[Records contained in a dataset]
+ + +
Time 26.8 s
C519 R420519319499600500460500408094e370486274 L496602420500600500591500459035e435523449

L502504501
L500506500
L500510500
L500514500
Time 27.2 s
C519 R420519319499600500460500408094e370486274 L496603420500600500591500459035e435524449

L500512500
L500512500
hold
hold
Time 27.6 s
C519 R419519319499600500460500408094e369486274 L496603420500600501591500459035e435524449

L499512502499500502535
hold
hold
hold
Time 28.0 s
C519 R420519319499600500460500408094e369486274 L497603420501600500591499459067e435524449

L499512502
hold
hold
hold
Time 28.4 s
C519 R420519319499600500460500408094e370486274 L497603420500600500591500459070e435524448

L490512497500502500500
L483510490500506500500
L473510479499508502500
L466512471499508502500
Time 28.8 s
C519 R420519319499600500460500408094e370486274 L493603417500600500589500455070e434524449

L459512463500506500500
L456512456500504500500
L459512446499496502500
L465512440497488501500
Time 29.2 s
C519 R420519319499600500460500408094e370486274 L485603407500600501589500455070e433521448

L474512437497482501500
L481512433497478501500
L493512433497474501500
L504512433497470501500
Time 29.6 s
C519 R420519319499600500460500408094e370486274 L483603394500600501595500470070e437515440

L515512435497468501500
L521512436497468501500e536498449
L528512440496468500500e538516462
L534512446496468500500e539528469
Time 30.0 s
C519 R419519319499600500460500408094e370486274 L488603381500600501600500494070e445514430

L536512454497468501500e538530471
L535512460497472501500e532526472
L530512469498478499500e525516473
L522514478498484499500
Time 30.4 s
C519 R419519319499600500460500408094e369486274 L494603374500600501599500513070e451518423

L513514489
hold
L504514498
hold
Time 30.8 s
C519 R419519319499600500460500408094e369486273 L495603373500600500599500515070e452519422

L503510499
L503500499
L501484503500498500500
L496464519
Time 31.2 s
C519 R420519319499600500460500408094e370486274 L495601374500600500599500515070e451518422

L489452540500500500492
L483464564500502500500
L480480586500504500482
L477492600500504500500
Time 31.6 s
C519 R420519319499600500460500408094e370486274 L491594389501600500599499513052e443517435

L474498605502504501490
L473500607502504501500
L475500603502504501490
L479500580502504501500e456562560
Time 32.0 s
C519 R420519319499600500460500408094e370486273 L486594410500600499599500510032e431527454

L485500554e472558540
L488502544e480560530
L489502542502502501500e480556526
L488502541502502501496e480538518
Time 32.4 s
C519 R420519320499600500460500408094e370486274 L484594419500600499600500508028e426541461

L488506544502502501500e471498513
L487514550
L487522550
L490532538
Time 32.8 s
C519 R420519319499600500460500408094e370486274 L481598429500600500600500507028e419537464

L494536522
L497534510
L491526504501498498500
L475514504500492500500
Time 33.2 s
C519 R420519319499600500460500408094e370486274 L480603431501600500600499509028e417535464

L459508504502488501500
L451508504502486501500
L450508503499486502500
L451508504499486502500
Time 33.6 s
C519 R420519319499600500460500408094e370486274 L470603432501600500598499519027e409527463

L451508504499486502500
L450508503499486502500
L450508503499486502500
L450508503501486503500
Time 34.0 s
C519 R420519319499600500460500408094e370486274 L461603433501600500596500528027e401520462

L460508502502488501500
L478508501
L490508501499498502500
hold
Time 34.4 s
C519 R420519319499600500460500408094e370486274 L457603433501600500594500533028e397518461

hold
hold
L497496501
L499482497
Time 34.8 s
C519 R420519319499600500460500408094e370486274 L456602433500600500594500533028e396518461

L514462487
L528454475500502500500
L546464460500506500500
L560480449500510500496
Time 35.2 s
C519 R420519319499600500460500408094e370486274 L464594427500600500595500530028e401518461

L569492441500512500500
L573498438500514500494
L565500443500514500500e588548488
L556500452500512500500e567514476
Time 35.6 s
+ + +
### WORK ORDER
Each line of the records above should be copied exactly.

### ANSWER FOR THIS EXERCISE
Time 26.8 s
C519 R420519319499600500460500408094e370486274 L496602420500600500591500459035e435523449

L502504501
L500506500
L500510500
L500514500
Time 27.2 s
C519 R420519319499600500460500408094e370486274 L496603420500600500591500459035e435524449

L500512500
L500512500
hold
hold
Time 27.6 s
C519 R419519319499600500460500408094e369486274 L496603420500600501591500459035e435524449

L499512502499500502535
hold
hold
hold
Time 28.0 s
C519 R420519319499600500460500408094e369486274 L497603420501600500591499459067e435524449

L499512502
hold
hold
hold
Time 28.4 s
C519 R420519319499600500460500408094e370486274 L497603420500600500591500459070e435524448

L490512497500502500500
L483510490500506500500
L473510479499508502500
L466512471499508502500
Time 28.8 s
C519 R420519319499600500460500408094e370486274 L493603417500600500589500455070e434524449

L459512463500506500500
L456512456500504500500
L459512446499496502500
L465512440497488501500
Time 29.2 s
C519 R420519319499600500460500408094e370486274 L485603407500600501589500455070e433521448

L474512437497482501500
L481512433497478501500
L493512433497474501500
L504512433497470501500
Time 29.6 s
C519 R420519319499600500460500408094e370486274 L483603394500600501595500470070e437515440

L515512435497468501500
L521512436497468501500e536498449
L528512440496468500500e538516462
L534512446496468500500e539528469
Time 30.0 s
C519 R419519319499600500460500408094e370486274 L488603381500600501600500494070e445514430

L536512454497468501500e538530471
L535512460497472501500e532526472
L530512469498478499500e525516473
L522514478498484499500
Time 30.4 s
C519 R419519319499600500460500408094e369486274 L494603374500600501599500513070e451518423

L513514489
hold
L504514498
hold
Time 30.8 s
C519 R419519319499600500460500408094e369486273 L495603373500600500599500515070e452519422

L503510499
L503500499
L501484503500498500500
L496464519
Time 31.2 s
C519 R420519319499600500460500408094e370486274 L495601374500600500599500515070e451518422

L489452540500500500492
L483464564500502500500
L480480586500504500482
L477492600500504500500
Time 31.6 s
C519 R420519319499600500460500408094e370486274 L491594389501600500599499513052e443517435

L474498605502504501490
L473500607502504501500
L475500603502504501490
L479500580502504501500e456562560
Time 32.0 s
C519 R420519319499600500460500408094e370486273 L486594410500600499599500510032e431527454

L485500554e472558540
L488502544e480560530
L489502542502502501500e480556526
L488502541502502501496e480538518
Time 32.4 s
C519 R420519320499600500460500408094e370486274 L484594419500600499600500508028e426541461

L488506544502502501500e471498513
L487514550
L487522550
L490532538
Time 32.8 s
C519 R420519319499600500460500408094e370486274 L481598429500600500600500507028e419537464

L494536522
L497534510
L491526504501498498500
L475514504500492500500
Time 33.2 s
C519 R420519319499600500460500408094e370486274 L480603431501600500600499509028e417535464

L459508504502488501500
L451508504502486501500
L450508503499486502500
L451508504499486502500
Time 33.6 s
C519 R420519319499600500460500408094e370486274 L470603432501600500598499519027e409527463

L451508504499486502500
L450508503499486502500
L450508503499486502500
L450508503501486503500
Time 34.0 s
C519 R420519319499600500460500408094e370486274 L461603433501600500596500528027e401520462

L460508502502488501500
L478508501
L490508501499498502500
hold
Time 34.4 s
C519 R420519319499600500460500408094e370486274 L457603433501600500594500533028e397518461

hold
hold
L497496501
L499482497
Time 34.8 s
C519 R420519319499600500460500408094e370486274 L456602433500600500594500533028e396518461

L514462487
L528454475500502500500
L546464460500506500500
L560480449500510500496
Time 35.2 s
C519 R420519319499600500460500408094e370486274 L464594427500600500595500530028e401518461

L569492441500512500500
L573498438500514500494
L565500443500514500500e588548488
L556500452500512500500e567514476
Time 35.6 s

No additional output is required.